Interstitial cystitis appears to have a neurological component; at the very
least, it may have a subdivision that originates from the overstimulation of
the sacral nerves that stimulate the release of mast cells, contributing to the
symptoms. Therefore, as part of our algorithm for treatment of IC, we favor
SNS if there are urodynamics findings consistent with urethral instability.
In our prospective study, patients who presented with urethral instability as
the sole finding on urodynamics, were implanted with InterStim therapy.

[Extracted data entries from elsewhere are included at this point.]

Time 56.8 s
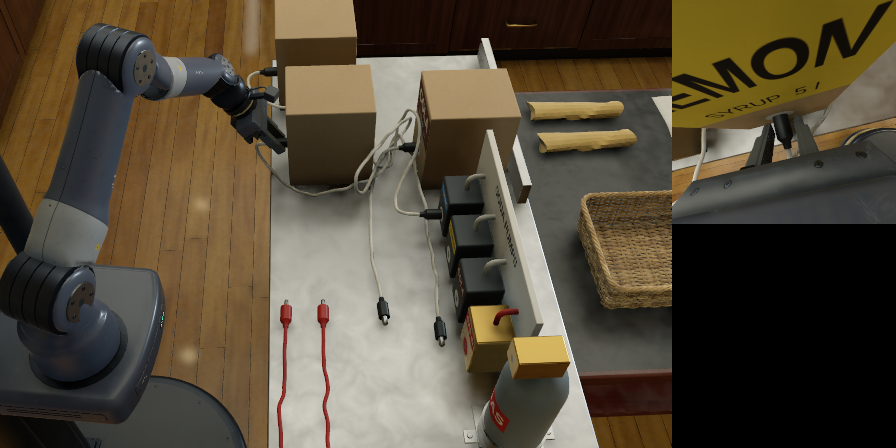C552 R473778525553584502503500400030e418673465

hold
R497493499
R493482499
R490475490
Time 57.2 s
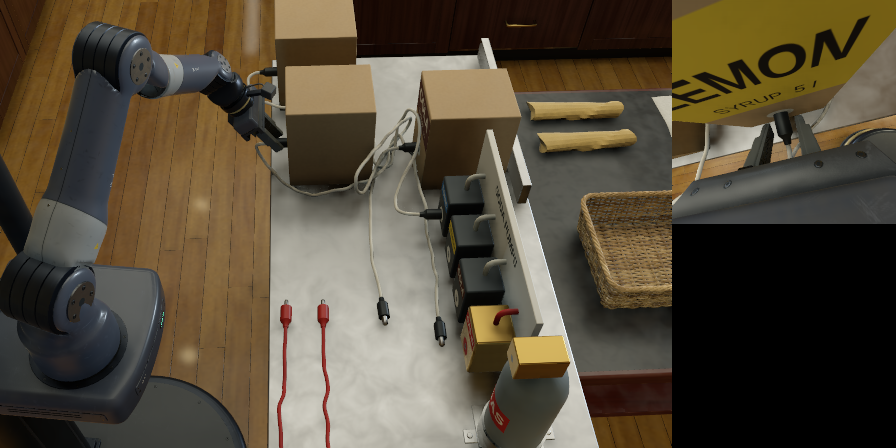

These patients demonstrated a 100% success rate (15/15). This IRB study is
still ongoing. It would be of great benefit to run a large prospective study to
validate the significance of this urodynamics finding, and to verify that the
neurological downregulation of the sacral nerves can lead to a stabilization
of urethral pressures.
In our experience, patients with the finding of frequency / urgency who
demonstrate urethral instability and no DI on urodynamics testing, do not
respond well to common anticholonergic/ antimuscarinic therapies for the
overactive bladder. These patients appear to be better served using
medications geared towards effecting the urethra, which has mainly
norepinephrine and serotonergic receptors. Therefore, medications to
stabilize the urethra such as alpha agonists (ephedrin, zyrtec D) and
antagonists (Flomax, Hytrin) may be more helpful, although we still try the
anticholinergic category. A significant number of our patients have
benefited from this unusual conservative protocol and have not needed to
progress to Sacral Nerve Stimulation.
With this in mind we created an algorithm for the workup and treatment of
frequency / urgency as shown in figure 3.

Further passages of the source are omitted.